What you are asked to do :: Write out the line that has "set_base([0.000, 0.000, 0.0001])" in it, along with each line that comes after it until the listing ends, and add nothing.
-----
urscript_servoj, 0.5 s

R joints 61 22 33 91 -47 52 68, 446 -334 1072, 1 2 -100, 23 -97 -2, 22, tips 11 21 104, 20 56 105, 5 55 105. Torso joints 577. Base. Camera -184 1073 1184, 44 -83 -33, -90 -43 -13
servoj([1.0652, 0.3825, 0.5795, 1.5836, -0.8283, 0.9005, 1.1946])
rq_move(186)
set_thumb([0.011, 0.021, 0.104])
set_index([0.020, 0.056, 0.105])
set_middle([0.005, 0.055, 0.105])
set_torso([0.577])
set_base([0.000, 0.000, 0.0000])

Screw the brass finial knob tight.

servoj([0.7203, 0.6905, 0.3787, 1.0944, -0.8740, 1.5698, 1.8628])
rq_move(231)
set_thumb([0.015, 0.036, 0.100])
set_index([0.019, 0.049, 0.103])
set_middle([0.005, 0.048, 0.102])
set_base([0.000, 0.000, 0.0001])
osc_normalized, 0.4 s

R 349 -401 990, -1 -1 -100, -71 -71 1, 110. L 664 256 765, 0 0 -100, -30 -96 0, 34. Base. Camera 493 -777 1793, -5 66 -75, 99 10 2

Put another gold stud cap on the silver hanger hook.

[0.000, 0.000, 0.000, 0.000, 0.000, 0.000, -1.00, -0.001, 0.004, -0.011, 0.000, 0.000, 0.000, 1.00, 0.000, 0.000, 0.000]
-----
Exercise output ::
set_base([0.000, 0.000, 0.0001])
osc_normalized, 0.4 s

R 349 -401 990, -1 -1 -100, -71 -71 1, 110. L 664 256 765, 0 0 -100, -30 -96 0, 34. Base. Camera 493 -777 1793, -5 66 -75, 99 10 2

Put another gold stud cap on the silver hanger hook.

[0.000, 0.000, 0.000, 0.000, 0.000, 0.000, -1.00, -0.001, 0.004, -0.011, 0.000, 0.000, 0.000, 1.00, 0.000, 0.000, 0.000]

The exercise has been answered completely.